Aptech stays the course

Indian computer training and software company Aptech has completed its first overseas share sale and taken a realistic view of what was achievable in the circumstances.

The combined impact of global volatility in the tech sector, sharp drops on India's stock exchanges and the poor secondary market performance of virtually all Indian overseas share sales this year formed an unenviable backdrop to the pricing of Aptech's first international share sale in San Fransisco this Monday.

Since the Indian computer training and software company was also raising funds in anticipation of a forthcoming acquisition opportunity, postponement was not an option that it countenanced lightly. Under the lead management of bookrunner Morgan Stanley Dean Witter, it consequently took a highly pragmatic of market circumstances, bowing to investors' desire for a significant discount to its local share price.

Raising a fixed dollar amount of $75 million, the company issued 10.45 million global depositary shares (GDS), with one unit equalling half an ordinary share. There is also a 1.56 million unit greenshoe. Pricing at $7.175 per unit represented a 10.8% discount to the stock's close on the National Stock Exchange and a 13.5% discount to its close on the Mumbai stock exchange.

With Credit Lyonnais and Jardine Fleming as co-leads and ABN Amro as co-manager, gross fees were 3.5%.

Bankers report that an order book totalling just over 40 accounts was split 31.9% Asia, 43.4% Europe and 24.7% US. Of this amount, most were said to comprise tier-one global accounts, which were in part impressed by the management's performance during roadshows and in part more inclined to hold the stock following its recent MSCI inclusion.

"It was pretty much a heroic effort on the company's part to successfully complete this deal considering all that was going on around it," says one banker. "It was a real tribute to the management team and the quality of the one-on-one meetings."

Markets in free-fall

As the company wrapped up roadshows at the end of last week, the Indian stock markets suddenly went into free-fall after the Reserve Bank of India increased its key bank rate from 7% to 8% in an effort to halt a further slide in the rupee. Having already fallen steadily for seven consecutive days, the whole market plunged on Monday over concerns about the impact of the rate rise on corporate profitability.

The National Stock Exchange plunged 5.7% and the Mumbai Stock Exchange by 6.2%. In a wider reflection of global tech volatility Indian software companies were the hardest hit, with Wipro falling 10.2%, Infosys 6.5% and Aptech 12.9%.

At this point, bankers comment, the book still held together, although a couple of accounts fell by the wayside and a few more that might have been picked up in the final few hours failed to materialize. Investors were also said to be concerned about the poor performance of previous global depositary receipt (GDR) and American depositary receipt (ADR) offerings from the sub-continent.

At one end of the scale, software company Satyam Infoway had priced a $130 million ADR at the height of tech fever in February, at a 9.24% premium to a closing average. This was followed by software developer SSI in March, with an $87 million GDR at a 7.8% premium to spot, and then ICICI Bank at a 5.5% premium to a five-day average later the same month and Silverline Technologies at a 9 % discount to spot in June.

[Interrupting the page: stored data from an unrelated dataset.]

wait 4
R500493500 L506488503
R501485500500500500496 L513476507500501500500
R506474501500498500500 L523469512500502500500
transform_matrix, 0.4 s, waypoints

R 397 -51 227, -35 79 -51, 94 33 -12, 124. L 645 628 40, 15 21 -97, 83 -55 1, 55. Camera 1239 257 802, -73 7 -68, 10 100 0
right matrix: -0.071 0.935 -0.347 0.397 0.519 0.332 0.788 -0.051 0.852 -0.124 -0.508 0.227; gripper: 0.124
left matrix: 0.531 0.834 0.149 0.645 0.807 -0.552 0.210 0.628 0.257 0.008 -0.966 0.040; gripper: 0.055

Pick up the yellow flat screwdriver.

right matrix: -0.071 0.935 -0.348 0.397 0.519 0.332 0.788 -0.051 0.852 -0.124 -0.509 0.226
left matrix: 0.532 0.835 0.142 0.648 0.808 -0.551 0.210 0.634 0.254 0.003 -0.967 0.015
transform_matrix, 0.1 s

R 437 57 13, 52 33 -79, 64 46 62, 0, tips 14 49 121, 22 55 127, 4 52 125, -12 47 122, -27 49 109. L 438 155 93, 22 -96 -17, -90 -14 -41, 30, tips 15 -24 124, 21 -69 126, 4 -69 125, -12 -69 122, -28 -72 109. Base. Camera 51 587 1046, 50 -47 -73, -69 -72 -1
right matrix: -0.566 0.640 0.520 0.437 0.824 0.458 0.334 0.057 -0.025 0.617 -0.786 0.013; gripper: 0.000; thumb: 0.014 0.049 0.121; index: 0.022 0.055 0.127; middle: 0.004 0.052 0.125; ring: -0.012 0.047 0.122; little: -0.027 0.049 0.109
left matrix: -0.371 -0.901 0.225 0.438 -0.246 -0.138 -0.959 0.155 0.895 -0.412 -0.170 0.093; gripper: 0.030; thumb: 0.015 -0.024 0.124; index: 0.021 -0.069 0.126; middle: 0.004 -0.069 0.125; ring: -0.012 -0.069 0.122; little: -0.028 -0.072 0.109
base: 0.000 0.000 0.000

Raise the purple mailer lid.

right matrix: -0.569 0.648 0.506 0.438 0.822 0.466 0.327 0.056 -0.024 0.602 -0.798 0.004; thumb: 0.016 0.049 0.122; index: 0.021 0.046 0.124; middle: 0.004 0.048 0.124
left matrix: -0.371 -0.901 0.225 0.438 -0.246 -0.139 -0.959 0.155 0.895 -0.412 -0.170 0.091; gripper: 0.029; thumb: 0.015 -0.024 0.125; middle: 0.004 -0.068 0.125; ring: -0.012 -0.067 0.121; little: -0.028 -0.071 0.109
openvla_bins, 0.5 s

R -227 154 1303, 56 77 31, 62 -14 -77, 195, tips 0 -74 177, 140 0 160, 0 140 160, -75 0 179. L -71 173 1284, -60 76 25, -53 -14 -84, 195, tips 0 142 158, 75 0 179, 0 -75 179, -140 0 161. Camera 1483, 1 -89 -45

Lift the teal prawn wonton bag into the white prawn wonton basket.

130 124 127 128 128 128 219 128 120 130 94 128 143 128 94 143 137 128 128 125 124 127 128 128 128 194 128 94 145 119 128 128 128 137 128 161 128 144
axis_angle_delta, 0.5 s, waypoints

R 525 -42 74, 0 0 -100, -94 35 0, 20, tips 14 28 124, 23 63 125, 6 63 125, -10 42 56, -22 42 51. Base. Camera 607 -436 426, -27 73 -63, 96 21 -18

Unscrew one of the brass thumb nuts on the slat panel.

Since then, the deals with the most aggressive initial pricing have been the worst performers. Satyam, for example, is now down about 76% from its issue price and SSI, which never traded above issue price, is about 60% lower. Silverline has fared slightly better, suffering a 24% drop, while ICICI Bank has proved the exception, maintaining an 8% premium.

As one banker from the syndicate concludes: "There is expected to be further volatility in the Indian tech sector, so the last thing the company could have done would have been to push for overly tight price and watch secondary trading plummet. That the deal was able to close speaks for itself."

Aptech, which has set up training centres in 27 countries, has taught more than one million students to use computers. Since 1998 it has also branched out into software development with this side of the business now contributing about 30% of revenues and growing by about 135% a quarter.

This time round, it chose a GDR format because it wanted to get a deal out in the market. In the longer term it is also looking to reconcile its accounts to US Generally Accepted Accounting Principles (GAAP) and has appointed Deloitte Touche Tohmatsu as adviser.